The PostgreSQL database project has recently released Version 8.0, which was received with quite some fanfare, mostly due to its first-ever Windows port. Mad Penguin talked with Josh Berkus, one of the core team members, to find out how 8.0 has fared since its official release on January 17, 2005.
MP: So today is Monday, March the... seventh, thank you, Josh. We're interviewing Josh Berkus, the marketing lead of the PostgreSQL project. What other hats to you wear, Josh?
JB: Well, actually my title is Core Team member, I happen to be sort of the de-facto PR lead as well. But that evolved after I was elected to the Core Team.
MP: Let's talk real briefly about the highlights of PostgreSQL 8.0, the version that was recently released.

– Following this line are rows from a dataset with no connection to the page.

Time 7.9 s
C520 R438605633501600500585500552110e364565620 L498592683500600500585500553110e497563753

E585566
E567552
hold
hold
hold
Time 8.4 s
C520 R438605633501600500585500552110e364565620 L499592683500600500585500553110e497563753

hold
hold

JB: Well the big new feature that's getting the most press is, of course, our native Windows port. This is the first version of PostgreSQL that will run natively on Window with something comparable to the performance that you can expect on Linux or BSD. That's what's gotten us all the press, and that's what's gotten us probably somewhere around like 100,000 new users. Other than that, there's a number of other features that have filled holes that our big enterprise users want, including: point in time recovery, which is otherwise known as continuous backup; nested transactions or ”Savepoints” in SQL standard terminology; table spaces, which is a way of making use of more disks; and some memory and I/O improvements, which were intended primarily to help large multi-processor machines.

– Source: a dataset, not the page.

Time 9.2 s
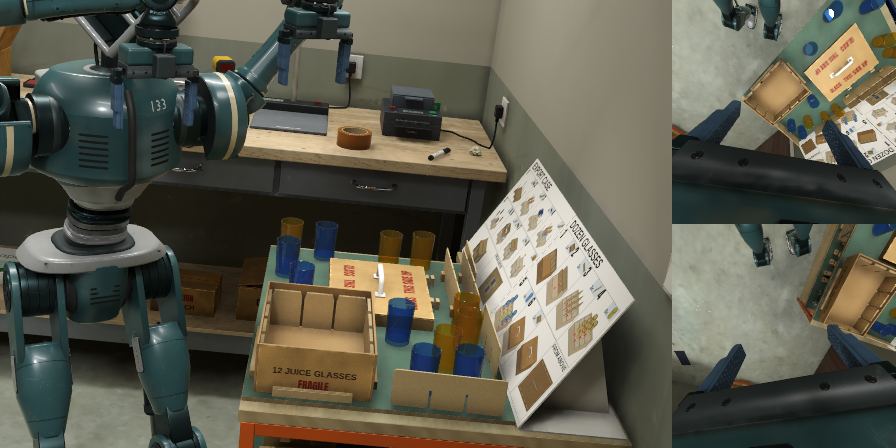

MP: We were talking earlier about this version representing a “third hump” for PostgreSQL . How does this version represent a major milestone for PostgreSQL?
JB: To mention the three humps, I've been involved with a number of open source projects, and as I see it, there are three humps to get over before you are a “big project.” The number one is when you go from being one developer to being multiple developers. Number two is when you pick up momentum among open source users, when people you never met before start jumping on mailing lists and saying, “Hey, I've used the software, is there anything can I do to help you out.” That gets you a certain distance, and then when you grow even further in that direction to reach the third hump, where rather than just individuals, companies start saying “Hey, you've got a cool project, we use the software, we want to contribute, we want to be publicly involved with your project, it's good for our PR, too.”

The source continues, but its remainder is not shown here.